Sir Hans Leo Kornberg
Category: All Harkness Stories / Science, Technology, Engineering & Maths / Up to 1959 /
Sir Hans Leo Kornberg (CFF 1953-55) FRS arrived in Britain in 1939, aged 11, a refugee from Nazi Germany. After completing a PhD (Biochemistry) at the University of Sheffield, his Commonwealth Fund Fellowship took him to Yale and the Public Health Research Institute, NY, studying enzymology. At Sheffield, Kornberg made his first of many discoveries; using radioactive carbon isotopes he discovered the breakdown of urea in the gut was by bacterial action. He funded himself as a lab tech and cook, the latter relevant to the fellowship requirement to write on some aspect of American life during 3 month’s travel. Kornberg chose American regional cooking, and ate his way across 30 states, recalling “It was one of the most enjoyable periods of my life”. He returned to Oxford to work with his mentor, who had spotted talent in the 17 yr old lab technician, Nobel prize winner Sir Hans Krebs.

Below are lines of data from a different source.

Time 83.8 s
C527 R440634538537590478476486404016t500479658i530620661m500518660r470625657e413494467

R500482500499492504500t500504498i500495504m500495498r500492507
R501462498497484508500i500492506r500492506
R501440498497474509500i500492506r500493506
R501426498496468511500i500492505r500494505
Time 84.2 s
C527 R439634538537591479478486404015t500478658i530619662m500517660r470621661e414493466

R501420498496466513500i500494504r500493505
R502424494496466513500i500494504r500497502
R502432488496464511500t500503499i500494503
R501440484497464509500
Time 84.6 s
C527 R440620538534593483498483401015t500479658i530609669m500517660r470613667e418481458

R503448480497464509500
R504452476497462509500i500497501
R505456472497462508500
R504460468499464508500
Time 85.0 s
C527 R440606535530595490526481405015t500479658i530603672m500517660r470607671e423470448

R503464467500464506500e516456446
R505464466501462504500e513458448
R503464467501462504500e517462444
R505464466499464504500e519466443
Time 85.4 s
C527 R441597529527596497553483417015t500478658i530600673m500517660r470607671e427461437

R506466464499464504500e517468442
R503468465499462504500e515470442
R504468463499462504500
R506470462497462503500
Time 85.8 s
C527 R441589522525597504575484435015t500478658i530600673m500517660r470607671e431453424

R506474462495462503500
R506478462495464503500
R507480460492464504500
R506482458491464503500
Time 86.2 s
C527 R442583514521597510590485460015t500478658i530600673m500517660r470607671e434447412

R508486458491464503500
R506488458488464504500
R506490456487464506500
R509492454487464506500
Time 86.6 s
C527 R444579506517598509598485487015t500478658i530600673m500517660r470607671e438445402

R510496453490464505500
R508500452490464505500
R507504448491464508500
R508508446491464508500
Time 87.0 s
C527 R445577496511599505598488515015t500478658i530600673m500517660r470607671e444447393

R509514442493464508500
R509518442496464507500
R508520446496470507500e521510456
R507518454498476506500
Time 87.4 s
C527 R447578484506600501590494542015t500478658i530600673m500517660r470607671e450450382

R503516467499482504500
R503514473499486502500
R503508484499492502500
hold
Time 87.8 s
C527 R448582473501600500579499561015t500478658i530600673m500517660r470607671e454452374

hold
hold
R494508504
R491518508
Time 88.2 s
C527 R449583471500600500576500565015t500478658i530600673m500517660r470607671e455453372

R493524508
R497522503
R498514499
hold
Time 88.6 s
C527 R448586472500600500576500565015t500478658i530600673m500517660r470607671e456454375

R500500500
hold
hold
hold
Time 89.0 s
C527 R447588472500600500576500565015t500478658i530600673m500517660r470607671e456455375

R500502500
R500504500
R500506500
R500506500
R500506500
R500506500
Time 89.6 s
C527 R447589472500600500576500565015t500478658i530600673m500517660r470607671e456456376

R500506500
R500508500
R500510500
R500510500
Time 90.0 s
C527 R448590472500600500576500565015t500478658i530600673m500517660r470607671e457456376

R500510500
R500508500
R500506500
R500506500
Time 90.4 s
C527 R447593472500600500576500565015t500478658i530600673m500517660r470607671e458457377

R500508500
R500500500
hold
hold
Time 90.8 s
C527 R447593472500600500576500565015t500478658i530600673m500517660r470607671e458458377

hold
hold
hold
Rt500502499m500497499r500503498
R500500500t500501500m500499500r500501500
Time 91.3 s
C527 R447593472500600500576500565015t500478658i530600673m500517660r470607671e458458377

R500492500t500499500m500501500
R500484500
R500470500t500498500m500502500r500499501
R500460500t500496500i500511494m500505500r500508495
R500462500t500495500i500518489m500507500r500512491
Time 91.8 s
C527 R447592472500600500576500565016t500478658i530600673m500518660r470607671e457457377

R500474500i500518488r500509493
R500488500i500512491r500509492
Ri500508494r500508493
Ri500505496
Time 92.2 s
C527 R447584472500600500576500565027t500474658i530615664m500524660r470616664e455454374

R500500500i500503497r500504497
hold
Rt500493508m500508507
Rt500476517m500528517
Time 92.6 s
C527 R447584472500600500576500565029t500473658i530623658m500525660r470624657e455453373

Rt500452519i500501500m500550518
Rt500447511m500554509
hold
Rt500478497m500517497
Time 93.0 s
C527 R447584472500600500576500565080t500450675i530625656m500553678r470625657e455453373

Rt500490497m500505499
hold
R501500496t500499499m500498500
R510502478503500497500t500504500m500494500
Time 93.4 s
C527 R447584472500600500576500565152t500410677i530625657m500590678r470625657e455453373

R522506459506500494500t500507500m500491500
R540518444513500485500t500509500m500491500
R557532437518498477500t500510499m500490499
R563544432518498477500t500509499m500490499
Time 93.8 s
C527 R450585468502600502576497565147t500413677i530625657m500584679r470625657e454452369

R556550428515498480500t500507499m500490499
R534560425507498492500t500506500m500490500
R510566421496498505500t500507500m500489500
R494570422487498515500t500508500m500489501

As Professor of Biochemistry at Leicester and then Cambridge, he contributed considerably to the rapid development of the science of biochemistry, elected the first president of the Biochemical Society in 1990. He chaired the Royal Commission on Environmental Pollution; the Advisory Committee on Genetic Modification; the Science Board of the Science Research council and was Governor of the Welcome Trust. As president of the British Academy of Science he campaigned to reverse the government’s cuts to scientific research. On retiring from Cambridge, 1995, he moved to the University of Boston, USA. Elected FRS in 1965, Kornberg was knighted in 1978.